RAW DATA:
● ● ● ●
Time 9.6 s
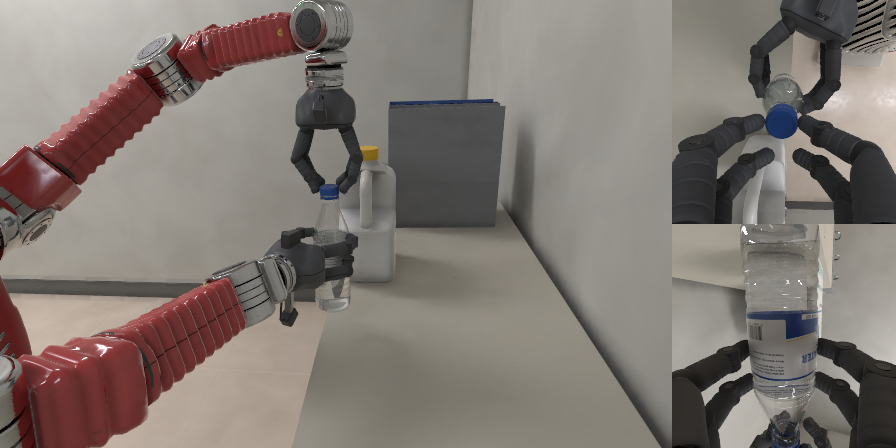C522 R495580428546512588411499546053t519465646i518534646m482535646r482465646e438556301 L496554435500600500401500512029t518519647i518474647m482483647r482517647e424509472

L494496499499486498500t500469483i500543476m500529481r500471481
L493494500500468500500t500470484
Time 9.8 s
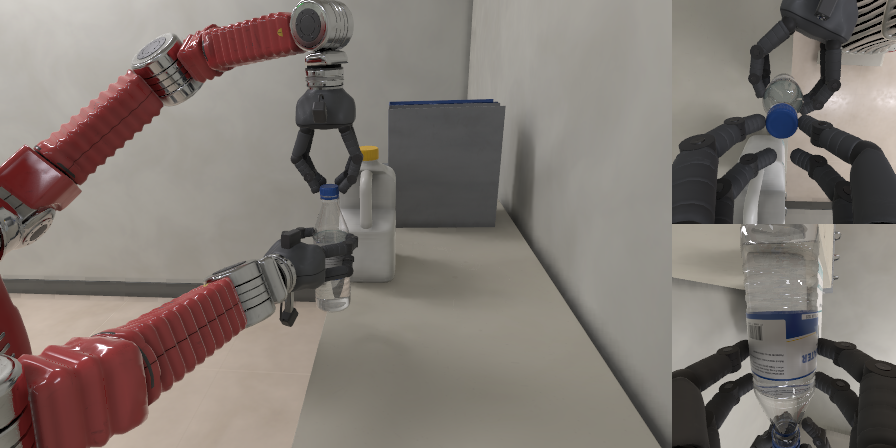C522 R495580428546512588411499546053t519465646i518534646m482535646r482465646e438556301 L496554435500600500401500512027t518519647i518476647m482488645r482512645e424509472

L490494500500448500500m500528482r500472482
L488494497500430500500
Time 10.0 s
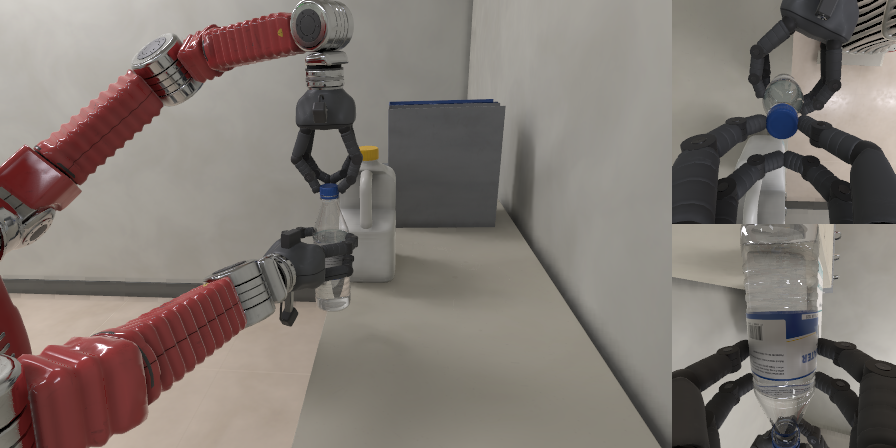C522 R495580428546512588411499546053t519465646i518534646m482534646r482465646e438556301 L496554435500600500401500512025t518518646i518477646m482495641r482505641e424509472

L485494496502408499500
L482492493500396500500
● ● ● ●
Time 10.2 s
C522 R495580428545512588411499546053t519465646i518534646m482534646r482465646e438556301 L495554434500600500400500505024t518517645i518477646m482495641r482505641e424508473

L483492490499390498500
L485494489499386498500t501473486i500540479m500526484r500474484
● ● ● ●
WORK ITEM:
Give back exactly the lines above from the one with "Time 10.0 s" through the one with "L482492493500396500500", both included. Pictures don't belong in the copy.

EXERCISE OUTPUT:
Time 10.0 s
C522 R495580428546512588411499546053t519465646i518534646m482534646r482465646e438556301 L496554435500600500401500512025t518518646i518477646m482495641r482505641e424509472

L485494496502408499500
L482492493500396500500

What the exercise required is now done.